Apprendre et aller de l’avant ne sont pas de simples expressions pour cet homme de cinquante-cinq ans qui a su allier l’humour froid, qu’il tient de son père, à l’exubérance, à l’art d’en faire trop que lui ont transmis sa mère, une bouillante espagnole. « La pire des choses qui puisse vous arriver m’avait-on dit, c’est de devenir une vedette : plus de vie de famille, plus d’existence personnelle. Mais j’ai eu la chance d’être le partenaire de Bourvil, de Gabin, de Fernandel : ils m’ont appris qu’on pouvait cloisonner son existence, vie privée d’un côté, carrière de l’autre… » Ce point acquis, Louis de Funès ne veut pas pour autant être prisonnier de la satisfaction : « J’ai fait le point. Je travaillais avec des grimaces, maintenant je m’efforce de continuer avec des sentiments. Cependant, je me suis aperçu que j’étais à un tournant. ma carrière risque de s’enliser dans un ronron de facilité. J’ai encore quelques contrats à remplir : je me suis laissé prendre quand j’ai commencé à connaître le succès. Je dois m’évader d’un personnage trop semblable à lui-même de film en film. Je sais bien que je ne pourrai jamais jouer que des films comiques. D’ailleurs, j’aime amuser le public en m’amusant moi-même, mais j’aimerais que mes futurs films aient une autre écriture, quelque chose d’assez proche de « Macadam Cow-boy » ou Butch Cassidy et le Kid ».
Avec Yves Montand
« Nous manquons d’auteurs comiques pour le cinéma. Le peu qu’il y a est pris d’assaut. Après le film de Gérard Oury, que je vais tourner avec Yves Montand, qui reprend le rôle de Bourvil, nous allons nous réunir, quelques amis et moi, pour travailler. Je rêve de faire une sorte de « Lauréat » comique.

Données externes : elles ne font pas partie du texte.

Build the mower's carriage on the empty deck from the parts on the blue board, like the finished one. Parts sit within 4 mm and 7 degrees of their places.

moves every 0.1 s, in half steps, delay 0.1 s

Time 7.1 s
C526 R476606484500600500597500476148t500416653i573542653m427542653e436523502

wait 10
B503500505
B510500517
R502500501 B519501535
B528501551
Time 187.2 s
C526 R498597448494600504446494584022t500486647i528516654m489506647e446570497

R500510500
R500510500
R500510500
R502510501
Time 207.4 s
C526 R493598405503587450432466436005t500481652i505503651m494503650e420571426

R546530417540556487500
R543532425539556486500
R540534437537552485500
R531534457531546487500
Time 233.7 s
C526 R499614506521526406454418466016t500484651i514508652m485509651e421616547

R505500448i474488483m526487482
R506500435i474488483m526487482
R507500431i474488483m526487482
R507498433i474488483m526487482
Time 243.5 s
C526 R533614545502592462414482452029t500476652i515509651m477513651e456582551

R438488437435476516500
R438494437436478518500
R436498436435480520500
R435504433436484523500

Tout au long de sa carrière, Louis de Funès n’a cessé de remplir un gros cahier de gags. Beaucoup lui ont servi. Il en reste beaucoup d’autres. Il saura nous les montrer. En attendant, ce soir, nous allons le voir dans « Faites sauter la banque », un titre qui ne pouvait pas faire peur à cet « homme-orchestre ».

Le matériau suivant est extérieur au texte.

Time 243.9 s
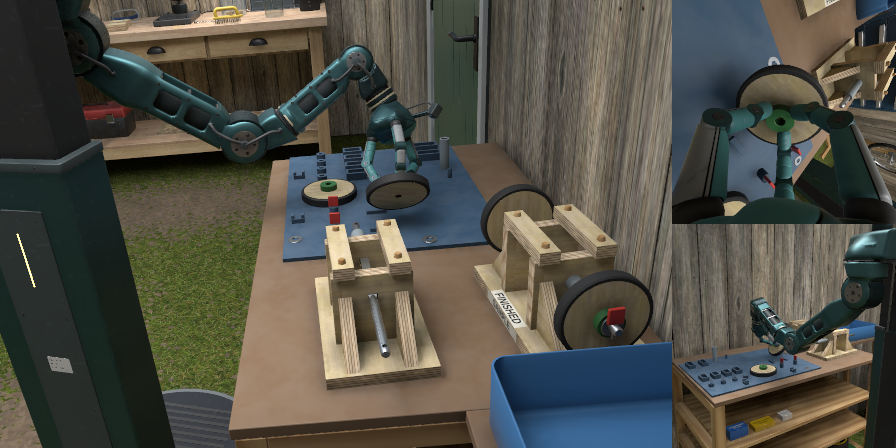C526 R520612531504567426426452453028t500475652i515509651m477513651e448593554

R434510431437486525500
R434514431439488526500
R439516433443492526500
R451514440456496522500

« Ma femme teste mes gags »
Louis de Funès de Gallarza, descendant d’une vieille et noble famille andalouse et que ses amis ont longtemps nommé « Fufu », a tâté de la peinture, de la décoration, de la photographie et même de la fourrure, avant de se consacrer au théâtre, qui reste, pour lui, la grande école. Ce qui le gêne au cinéma, c’est l’absence de public qui permet à l’acteur comique de contrôler ses effets. « Les grands du muet travaillaient au milieu des gens. Aujourd’hui, le parlant oblige au silence. C’est contraire à l’art comique. » C’est pourquoi de Funès, toujours inquiet, fait confiance à sa femme : c’est sur elle qu’il teste tous ses gags. Ils se connaissent assez pour deviner la moindre réticence. Sa vraie carrière a commencé dans les années cinquante. Au théâtre, où il avait joué beaucoup de pièces, notamment « Au petit bonheur », de Marc-Gilbert Sauvajon, et « Ornifle » d’Anouilh, il prit son vrai départ avec Robert Dhéry en 1951, avec « Ah ! Les Belles Bacchantes ! », « La Grosse Valse ». Après quoi, il repris, dans « Oscar », le rôle de Pierre Mondy, et remporta un succès qui se renouvela pendant sept cents représentations. Le cinéma et la revue ne devaient pas l’oublier plus longtemps, mais le cinéma l’emporta et en fit l’une de ses plus grandes vedettes.